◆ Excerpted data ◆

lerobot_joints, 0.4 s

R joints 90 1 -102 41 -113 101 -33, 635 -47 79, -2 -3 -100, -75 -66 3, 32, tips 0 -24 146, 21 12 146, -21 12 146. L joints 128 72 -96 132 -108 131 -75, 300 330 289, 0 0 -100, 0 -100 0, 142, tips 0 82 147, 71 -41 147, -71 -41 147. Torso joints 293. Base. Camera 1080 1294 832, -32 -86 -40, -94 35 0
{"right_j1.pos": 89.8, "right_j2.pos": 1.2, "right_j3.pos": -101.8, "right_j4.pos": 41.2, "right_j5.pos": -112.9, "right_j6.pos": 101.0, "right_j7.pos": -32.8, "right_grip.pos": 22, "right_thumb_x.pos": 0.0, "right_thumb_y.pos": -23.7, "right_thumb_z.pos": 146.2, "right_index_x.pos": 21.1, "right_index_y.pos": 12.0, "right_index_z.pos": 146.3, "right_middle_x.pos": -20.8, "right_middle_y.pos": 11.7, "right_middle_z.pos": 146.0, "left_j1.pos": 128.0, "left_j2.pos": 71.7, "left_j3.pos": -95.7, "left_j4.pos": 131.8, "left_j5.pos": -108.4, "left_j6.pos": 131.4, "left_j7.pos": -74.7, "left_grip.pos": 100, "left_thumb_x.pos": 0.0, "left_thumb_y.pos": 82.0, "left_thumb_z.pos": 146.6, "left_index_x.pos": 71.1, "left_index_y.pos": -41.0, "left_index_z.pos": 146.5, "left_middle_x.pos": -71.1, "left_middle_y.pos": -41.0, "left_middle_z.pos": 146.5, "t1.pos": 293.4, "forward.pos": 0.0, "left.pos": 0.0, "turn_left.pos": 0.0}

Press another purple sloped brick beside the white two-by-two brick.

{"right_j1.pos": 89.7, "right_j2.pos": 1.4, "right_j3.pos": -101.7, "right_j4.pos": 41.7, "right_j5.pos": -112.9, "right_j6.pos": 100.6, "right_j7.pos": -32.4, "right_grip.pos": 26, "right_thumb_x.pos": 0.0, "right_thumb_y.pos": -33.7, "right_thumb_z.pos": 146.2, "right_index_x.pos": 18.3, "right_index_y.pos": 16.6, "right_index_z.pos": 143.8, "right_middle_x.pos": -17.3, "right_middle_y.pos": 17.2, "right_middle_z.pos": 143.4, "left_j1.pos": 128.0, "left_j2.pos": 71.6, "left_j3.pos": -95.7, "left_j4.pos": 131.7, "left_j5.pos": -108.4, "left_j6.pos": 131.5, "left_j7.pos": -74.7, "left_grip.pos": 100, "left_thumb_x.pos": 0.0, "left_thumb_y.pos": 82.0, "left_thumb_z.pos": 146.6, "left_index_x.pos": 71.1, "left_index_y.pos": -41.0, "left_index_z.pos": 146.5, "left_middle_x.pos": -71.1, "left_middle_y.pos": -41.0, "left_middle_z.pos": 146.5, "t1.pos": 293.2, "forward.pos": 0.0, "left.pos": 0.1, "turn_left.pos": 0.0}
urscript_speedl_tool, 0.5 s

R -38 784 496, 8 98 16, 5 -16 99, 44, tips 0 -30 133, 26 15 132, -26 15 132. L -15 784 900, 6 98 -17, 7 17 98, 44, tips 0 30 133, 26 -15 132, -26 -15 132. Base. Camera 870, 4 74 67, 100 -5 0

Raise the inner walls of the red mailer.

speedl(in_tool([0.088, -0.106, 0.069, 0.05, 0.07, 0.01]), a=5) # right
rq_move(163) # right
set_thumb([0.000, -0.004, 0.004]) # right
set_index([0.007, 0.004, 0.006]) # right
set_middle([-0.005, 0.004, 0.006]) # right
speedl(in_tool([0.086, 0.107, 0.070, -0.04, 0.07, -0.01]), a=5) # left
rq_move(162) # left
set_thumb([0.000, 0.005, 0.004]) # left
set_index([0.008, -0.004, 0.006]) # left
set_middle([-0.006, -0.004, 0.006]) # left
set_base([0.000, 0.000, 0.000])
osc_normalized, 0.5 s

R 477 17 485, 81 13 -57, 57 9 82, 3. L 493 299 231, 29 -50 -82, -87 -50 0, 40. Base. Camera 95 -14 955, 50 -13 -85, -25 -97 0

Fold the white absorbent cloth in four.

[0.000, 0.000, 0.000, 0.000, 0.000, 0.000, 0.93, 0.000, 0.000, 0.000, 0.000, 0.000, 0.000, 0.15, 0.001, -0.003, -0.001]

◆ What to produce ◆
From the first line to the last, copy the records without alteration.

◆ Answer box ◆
lerobot_joints, 0.4 s

R joints 90 1 -102 41 -113 101 -33, 635 -47 79, -2 -3 -100, -75 -66 3, 32, tips 0 -24 146, 21 12 146, -21 12 146. L joints 128 72 -96 132 -108 131 -75, 300 330 289, 0 0 -100, 0 -100 0, 142, tips 0 82 147, 71 -41 147, -71 -41 147. Torso joints 293. Base. Camera 1080 1294 832, -32 -86 -40, -94 35 0
{"right_j1.pos": 89.8, "right_j2.pos": 1.2, "right_j3.pos": -101.8, "right_j4.pos": 41.2, "right_j5.pos": -112.9, "right_j6.pos": 101.0, "right_j7.pos": -32.8, "right_grip.pos": 22, "right_thumb_x.pos": 0.0, "right_thumb_y.pos": -23.7, "right_thumb_z.pos": 146.2, "right_index_x.pos": 21.1, "right_index_y.pos": 12.0, "right_index_z.pos": 146.3, "right_middle_x.pos": -20.8, "right_middle_y.pos": 11.7, "right_middle_z.pos": 146.0, "left_j1.pos": 128.0, "left_j2.pos": 71.7, "left_j3.pos": -95.7, "left_j4.pos": 131.8, "left_j5.pos": -108.4, "left_j6.pos": 131.4, "left_j7.pos": -74.7, "left_grip.pos": 100, "left_thumb_x.pos": 0.0, "left_thumb_y.pos": 82.0, "left_thumb_z.pos": 146.6, "left_index_x.pos": 71.1, "left_index_y.pos": -41.0, "left_index_z.pos": 146.5, "left_middle_x.pos": -71.1, "left_middle_y.pos": -41.0, "left_middle_z.pos": 146.5, "t1.pos": 293.4, "forward.pos": 0.0, "left.pos": 0.0, "turn_left.pos": 0.0}

Press another purple sloped brick beside the white two-by-two brick.

{"right_j1.pos": 89.7, "right_j2.pos": 1.4, "right_j3.pos": -101.7, "right_j4.pos": 41.7, "right_j5.pos": -112.9, "right_j6.pos": 100.6, "right_j7.pos": -32.4, "right_grip.pos": 26, "right_thumb_x.pos": 0.0, "right_thumb_y.pos": -33.7, "right_thumb_z.pos": 146.2, "right_index_x.pos": 18.3, "right_index_y.pos": 16.6, "right_index_z.pos": 143.8, "right_middle_x.pos": -17.3, "right_middle_y.pos": 17.2, "right_middle_z.pos": 143.4, "left_j1.pos": 128.0, "left_j2.pos": 71.6, "left_j3.pos": -95.7, "left_j4.pos": 131.7, "left_j5.pos": -108.4, "left_j6.pos": 131.5, "left_j7.pos": -74.7, "left_grip.pos": 100, "left_thumb_x.pos": 0.0, "left_thumb_y.pos": 82.0, "left_thumb_z.pos": 146.6, "left_index_x.pos": 71.1, "left_index_y.pos": -41.0, "left_index_z.pos": 146.5, "left_middle_x.pos": -71.1, "left_middle_y.pos": -41.0, "left_middle_z.pos": 146.5, "t1.pos": 293.2, "forward.pos": 0.0, "left.pos": 0.1, "turn_left.pos": 0.0}
urscript_speedl_tool, 0.5 s

R -38 784 496, 8 98 16, 5 -16 99, 44, tips 0 -30 133, 26 15 132, -26 15 132. L -15 784 900, 6 98 -17, 7 17 98, 44, tips 0 30 133, 26 -15 132, -26 -15 132. Base. Camera 870, 4 74 67, 100 -5 0

Raise the inner walls of the red mailer.

speedl(in_tool([0.088, -0.106, 0.069, 0.05, 0.07, 0.01]), a=5) # right
rq_move(163) # right
set_thumb([0.000, -0.004, 0.004]) # right
set_index([0.007, 0.004, 0.006]) # right
set_middle([-0.005, 0.004, 0.006]) # right
speedl(in_tool([0.086, 0.107, 0.070, -0.04, 0.07, -0.01]), a=5) # left
rq_move(162) # left
set_thumb([0.000, 0.005, 0.004]) # left
set_index([0.008, -0.004, 0.006]) # left
set_middle([-0.006, -0.004, 0.006]) # left
set_base([0.000, 0.000, 0.000])
osc_normalized, 0.5 s

R 477 17 485, 81 13 -57, 57 9 82, 3. L 493 299 231, 29 -50 -82, -87 -50 0, 40. Base. Camera 95 -14 955, 50 -13 -85, -25 -97 0

Fold the white absorbent cloth in four.

[0.000, 0.000, 0.000, 0.000, 0.000, 0.000, 0.93, 0.000, 0.000, 0.000, 0.000, 0.000, 0.000, 0.15, 0.001, -0.003, -0.001]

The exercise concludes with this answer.